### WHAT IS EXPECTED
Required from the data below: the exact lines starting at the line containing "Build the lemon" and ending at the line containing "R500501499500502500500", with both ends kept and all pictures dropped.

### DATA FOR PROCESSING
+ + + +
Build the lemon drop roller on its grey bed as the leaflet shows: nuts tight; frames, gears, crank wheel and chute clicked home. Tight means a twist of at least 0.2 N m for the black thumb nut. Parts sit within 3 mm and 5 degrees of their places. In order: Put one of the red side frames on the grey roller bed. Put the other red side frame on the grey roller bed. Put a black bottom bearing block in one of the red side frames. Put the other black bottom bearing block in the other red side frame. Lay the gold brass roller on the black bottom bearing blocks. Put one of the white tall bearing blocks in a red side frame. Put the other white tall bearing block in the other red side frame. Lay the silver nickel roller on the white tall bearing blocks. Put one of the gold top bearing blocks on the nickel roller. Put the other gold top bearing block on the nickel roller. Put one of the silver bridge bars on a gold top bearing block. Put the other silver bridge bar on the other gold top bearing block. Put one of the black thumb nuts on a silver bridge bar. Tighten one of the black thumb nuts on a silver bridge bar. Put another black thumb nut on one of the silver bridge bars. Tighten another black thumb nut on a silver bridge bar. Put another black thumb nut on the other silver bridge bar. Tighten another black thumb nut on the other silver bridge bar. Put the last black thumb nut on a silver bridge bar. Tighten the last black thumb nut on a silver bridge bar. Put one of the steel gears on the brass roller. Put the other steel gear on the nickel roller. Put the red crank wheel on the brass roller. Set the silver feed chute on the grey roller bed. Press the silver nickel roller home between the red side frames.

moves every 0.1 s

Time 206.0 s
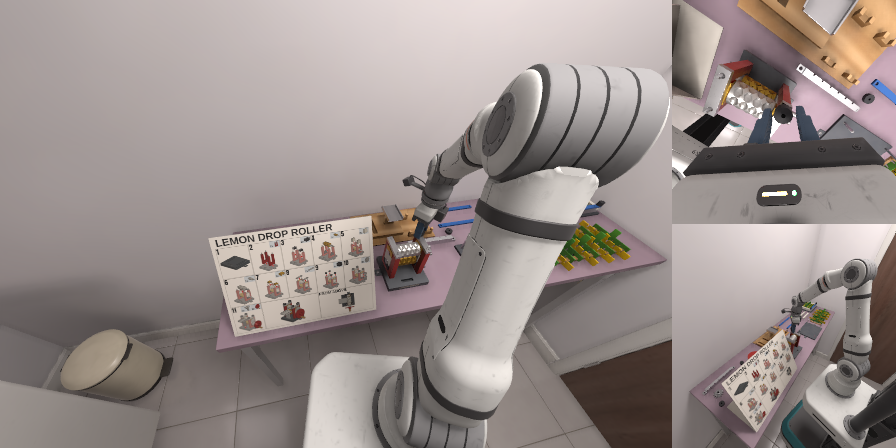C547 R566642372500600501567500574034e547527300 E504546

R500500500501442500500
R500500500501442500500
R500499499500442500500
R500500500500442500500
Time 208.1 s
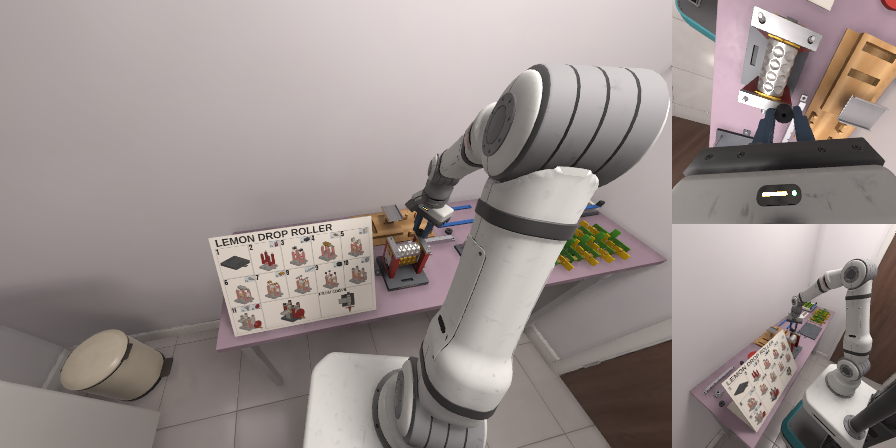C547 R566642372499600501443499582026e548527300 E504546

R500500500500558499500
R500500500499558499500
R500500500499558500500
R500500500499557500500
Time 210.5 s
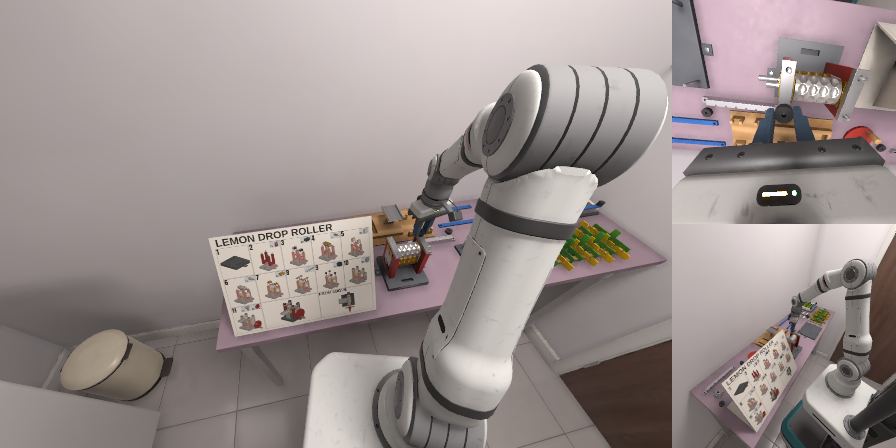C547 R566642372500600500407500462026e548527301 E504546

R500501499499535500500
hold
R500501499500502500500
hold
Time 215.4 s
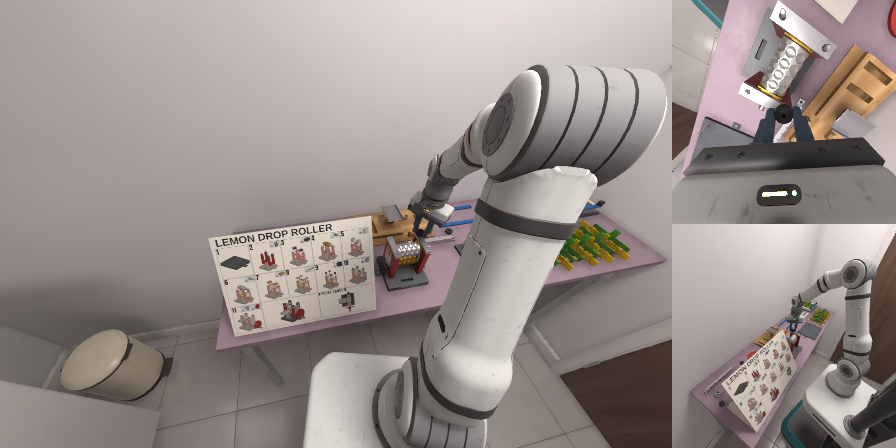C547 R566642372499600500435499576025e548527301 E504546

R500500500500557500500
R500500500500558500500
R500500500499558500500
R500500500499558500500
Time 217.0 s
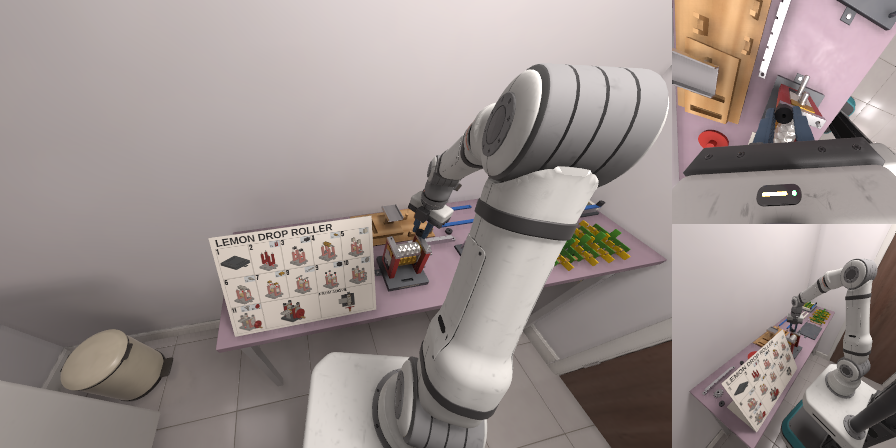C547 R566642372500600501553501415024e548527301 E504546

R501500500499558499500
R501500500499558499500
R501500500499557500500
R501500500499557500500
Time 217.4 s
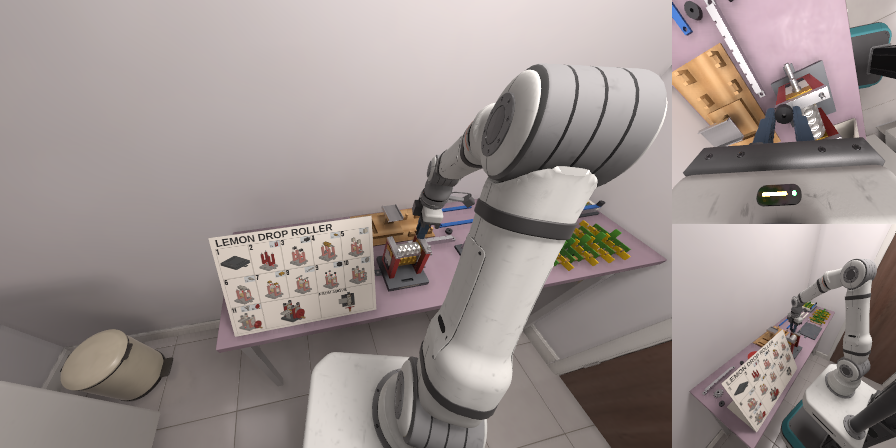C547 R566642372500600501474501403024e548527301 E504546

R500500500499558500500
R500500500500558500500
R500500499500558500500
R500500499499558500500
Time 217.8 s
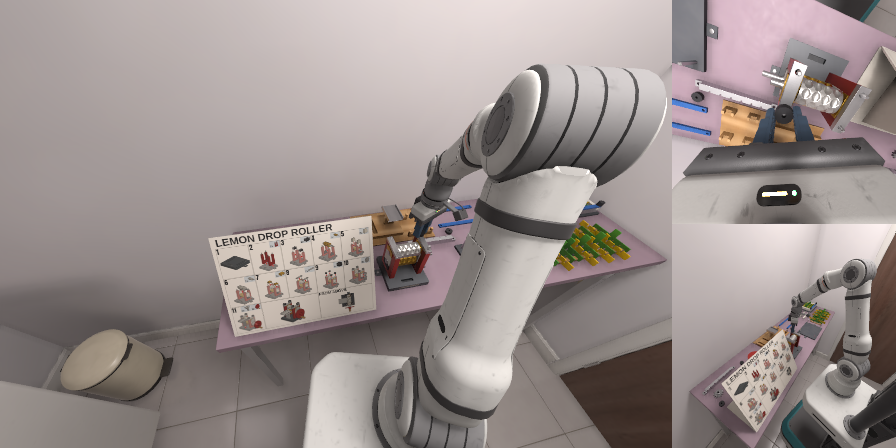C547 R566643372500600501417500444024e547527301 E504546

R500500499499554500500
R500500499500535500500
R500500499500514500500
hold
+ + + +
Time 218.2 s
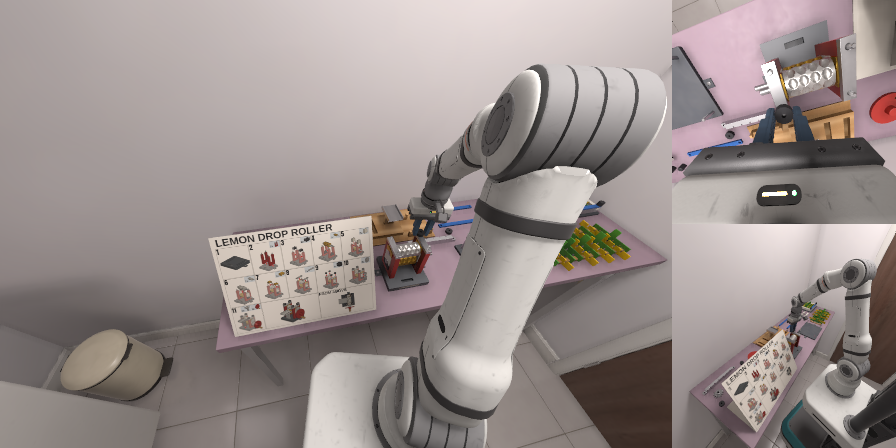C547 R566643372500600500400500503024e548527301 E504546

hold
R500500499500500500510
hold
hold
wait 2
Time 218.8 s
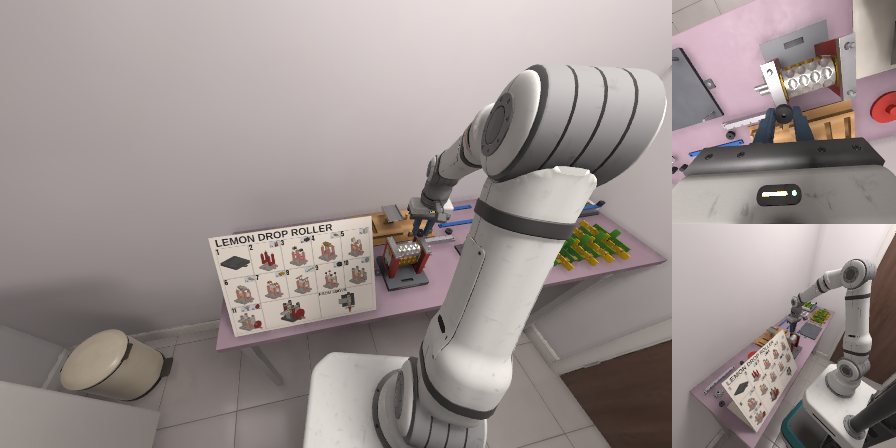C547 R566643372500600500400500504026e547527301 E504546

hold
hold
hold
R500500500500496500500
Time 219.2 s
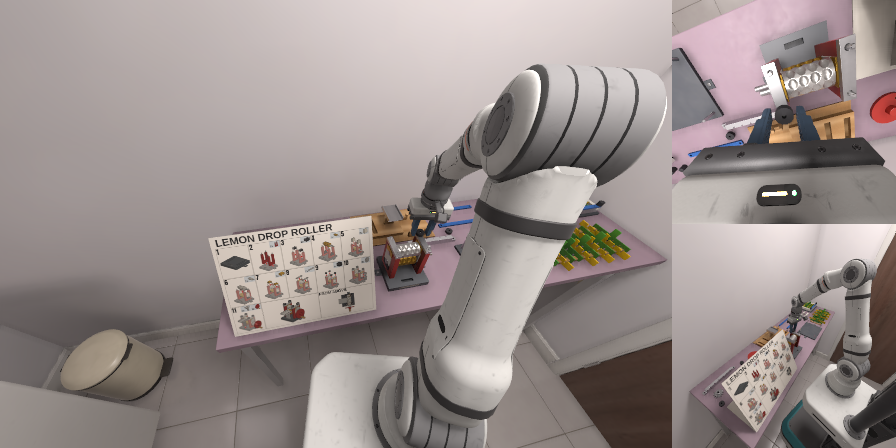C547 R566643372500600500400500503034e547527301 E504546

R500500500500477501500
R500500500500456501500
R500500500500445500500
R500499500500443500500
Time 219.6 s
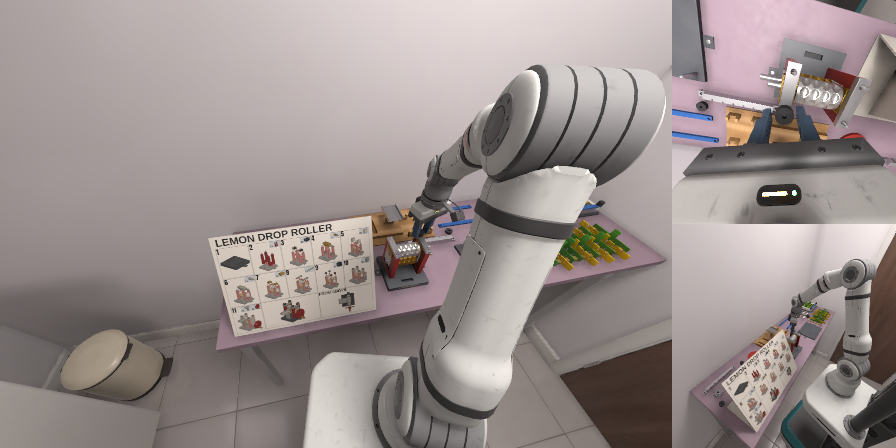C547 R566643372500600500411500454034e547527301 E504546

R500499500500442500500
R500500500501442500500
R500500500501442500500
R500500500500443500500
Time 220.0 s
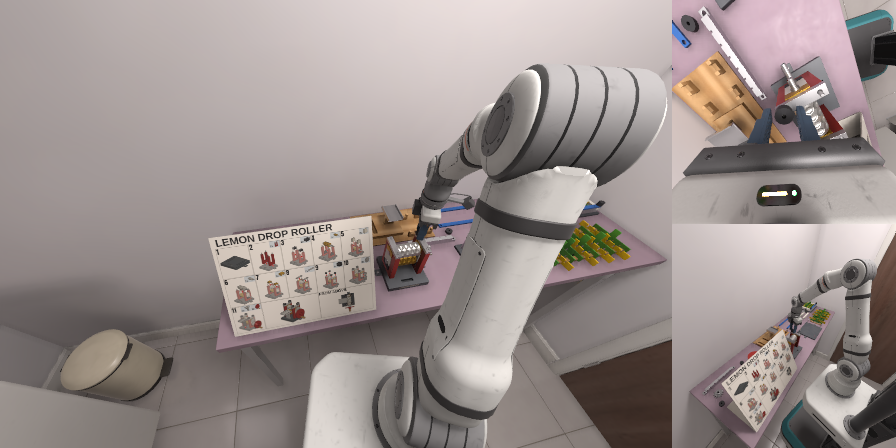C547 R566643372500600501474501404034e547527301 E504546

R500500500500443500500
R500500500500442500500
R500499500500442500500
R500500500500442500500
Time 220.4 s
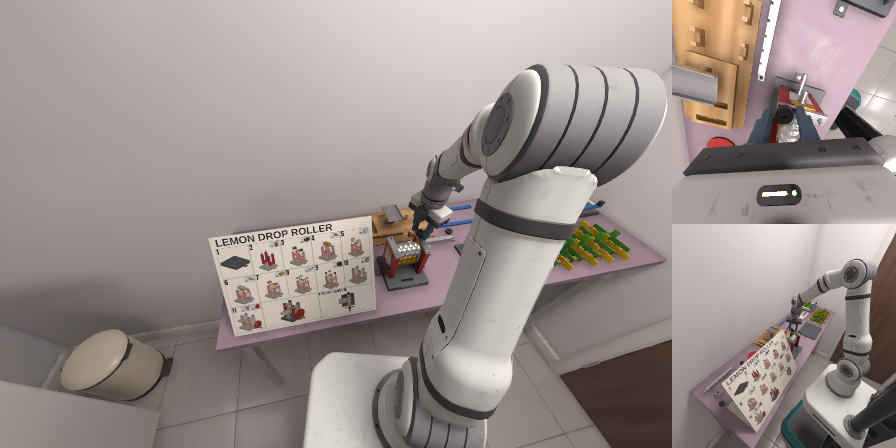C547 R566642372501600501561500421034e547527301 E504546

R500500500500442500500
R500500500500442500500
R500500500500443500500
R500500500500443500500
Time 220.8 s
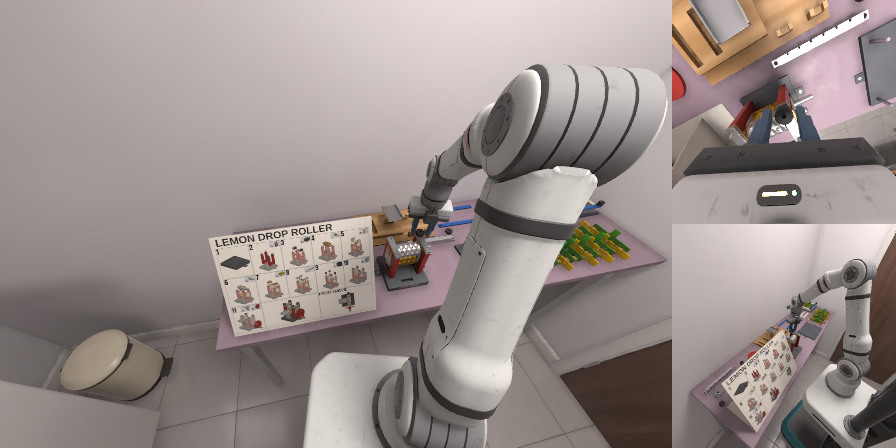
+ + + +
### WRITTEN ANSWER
Build the lemon drop roller on its grey bed as the leaflet shows: nuts tight; frames, gears, crank wheel and chute clicked home. Tight means a twist of at least 0.2 N m for the black thumb nut. Parts sit within 3 mm and 5 degrees of their places. In order: Put one of the red side frames on the grey roller bed. Put the other red side frame on the grey roller bed. Put a black bottom bearing block in one of the red side frames. Put the other black bottom bearing block in the other red side frame. Lay the gold brass roller on the black bottom bearing blocks. Put one of the white tall bearing blocks in a red side frame. Put the other white tall bearing block in the other red side frame. Lay the silver nickel roller on the white tall bearing blocks. Put one of the gold top bearing blocks on the nickel roller. Put the other gold top bearing block on the nickel roller. Put one of the silver bridge bars on a gold top bearing block. Put the other silver bridge bar on the other gold top bearing block. Put one of the black thumb nuts on a silver bridge bar. Tighten one of the black thumb nuts on a silver bridge bar. Put another black thumb nut on one of the silver bridge bars. Tighten another black thumb nut on a silver bridge bar. Put another black thumb nut on the other silver bridge bar. Tighten another black thumb nut on the other silver bridge bar. Put the last black thumb nut on a silver bridge bar. Tighten the last black thumb nut on a silver bridge bar. Put one of the steel gears on the brass roller. Put the other steel gear on the nickel roller. Put the red crank wheel on the brass roller. Set the silver feed chute on the grey roller bed. Press the silver nickel roller home between the red side frames.

moves every 0.1 s

Time 206.0 s
C547 R566642372500600501567500574034e547527300 E504546

R500500500501442500500
R500500500501442500500
R500499499500442500500
R500500500500442500500
Time 208.1 s
C547 R566642372499600501443499582026e548527300 E504546

R500500500500558499500
R500500500499558499500
R500500500499558500500
R500500500499557500500
Time 210.5 s
C547 R566642372500600500407500462026e548527301 E504546

R500501499499535500500
hold
R500501499500502500500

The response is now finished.